= The 9 on Yahoo =

Daily video compilation show by Yahoo! (2006–2008)

The 9 was a daily video compilation show, or vlog, on Yahoo! featuring the nine top web finds of the day. The 9 was launched on Yahoo!'s homepage (and Yahoo! TV) on July 10, 2006. The show, hosted by Maria Sansone, followed a similar format to other pop culture list shows on cable TV and the internet, such as VH1's Best Week Ever, Bub.blicio.us's Tech Soup, and E!'s The Soup. In 2006, Time named The 9 one of the top "50 coolest websites." The 9 was canceled on March 31, 2008.

==Format==
The 9 featured a countdown alongside the site's video player that featured nine numbered buttons, each labeled with a particular featured item and a web site. The host, Maria Sansone, introduced each of the nine stories and the "viewer" can then opt to click on and go to any story that interests them.

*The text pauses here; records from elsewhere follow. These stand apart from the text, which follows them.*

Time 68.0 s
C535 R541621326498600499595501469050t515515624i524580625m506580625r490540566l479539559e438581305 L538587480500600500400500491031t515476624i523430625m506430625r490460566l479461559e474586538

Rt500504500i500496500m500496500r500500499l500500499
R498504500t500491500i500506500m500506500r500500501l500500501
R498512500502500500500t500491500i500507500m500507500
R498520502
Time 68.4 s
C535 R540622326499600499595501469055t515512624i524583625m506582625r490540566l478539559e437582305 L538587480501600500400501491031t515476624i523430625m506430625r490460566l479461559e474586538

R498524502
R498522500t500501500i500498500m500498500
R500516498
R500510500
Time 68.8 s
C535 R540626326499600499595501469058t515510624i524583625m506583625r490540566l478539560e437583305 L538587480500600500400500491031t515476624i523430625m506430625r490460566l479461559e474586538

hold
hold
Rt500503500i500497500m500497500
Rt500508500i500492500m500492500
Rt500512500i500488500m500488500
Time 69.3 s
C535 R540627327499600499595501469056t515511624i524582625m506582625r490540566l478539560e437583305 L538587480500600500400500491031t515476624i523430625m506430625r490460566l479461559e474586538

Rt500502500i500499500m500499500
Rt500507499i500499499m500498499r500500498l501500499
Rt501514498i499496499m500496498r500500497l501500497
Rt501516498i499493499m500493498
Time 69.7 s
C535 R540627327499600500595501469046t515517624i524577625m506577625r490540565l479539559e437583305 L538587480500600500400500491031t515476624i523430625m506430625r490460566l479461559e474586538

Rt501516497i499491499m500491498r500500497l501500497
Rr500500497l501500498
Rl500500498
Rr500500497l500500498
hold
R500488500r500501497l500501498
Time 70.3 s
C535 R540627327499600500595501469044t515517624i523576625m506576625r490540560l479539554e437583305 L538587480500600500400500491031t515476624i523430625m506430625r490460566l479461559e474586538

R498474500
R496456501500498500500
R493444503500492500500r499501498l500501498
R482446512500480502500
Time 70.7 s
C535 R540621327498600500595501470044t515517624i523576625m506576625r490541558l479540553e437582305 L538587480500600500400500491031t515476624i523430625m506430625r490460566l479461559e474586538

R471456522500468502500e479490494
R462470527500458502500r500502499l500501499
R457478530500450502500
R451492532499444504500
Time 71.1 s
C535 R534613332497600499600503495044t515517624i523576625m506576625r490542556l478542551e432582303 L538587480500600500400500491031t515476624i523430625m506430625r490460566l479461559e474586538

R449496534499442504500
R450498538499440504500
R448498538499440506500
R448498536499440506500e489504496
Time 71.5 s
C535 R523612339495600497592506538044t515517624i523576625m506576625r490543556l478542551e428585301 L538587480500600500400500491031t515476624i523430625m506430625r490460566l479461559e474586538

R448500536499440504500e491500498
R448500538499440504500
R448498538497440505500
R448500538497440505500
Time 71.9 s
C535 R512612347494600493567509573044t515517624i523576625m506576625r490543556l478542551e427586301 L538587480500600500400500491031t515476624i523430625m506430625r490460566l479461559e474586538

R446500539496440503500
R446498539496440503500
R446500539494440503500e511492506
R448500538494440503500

Viewers are encouraged to vote on their favorite stories or submit their own. The options and interactions that the viewers may demonstrate are characteristic of what the future of news, information, and entertainment dissemination will look like. On October 19, 2006, the show switched out of beta and earned a new studio.

===Features===
- Pepsi Tenth - a feature where "viewers" can submit websites that the producers of The 9 missed. Every day, one (sometimes more) of the nine websites is a "Pepsi Tenth" site.
- The 9 Awards - On December 21, 2006, the first 9 Awards was hosted. This was the end of the "9 Pan-denominational Holidays" which included daily, an item that you would not want to get as a holiday present. On this day, awards were given out (for example, "Best Use of a Waterpark") to the people hosted on The 9. The Best Pepsi 10th winner won a year's supply of Pepsi.
- The Back 9 - On February 3, 2007, the Back 9 was introduced. It allows viewers to explore websites in a more organized fashion. Categories include Maria's Favorites, Featured, Celebrity, Event, Music, Entertainment, and Sports.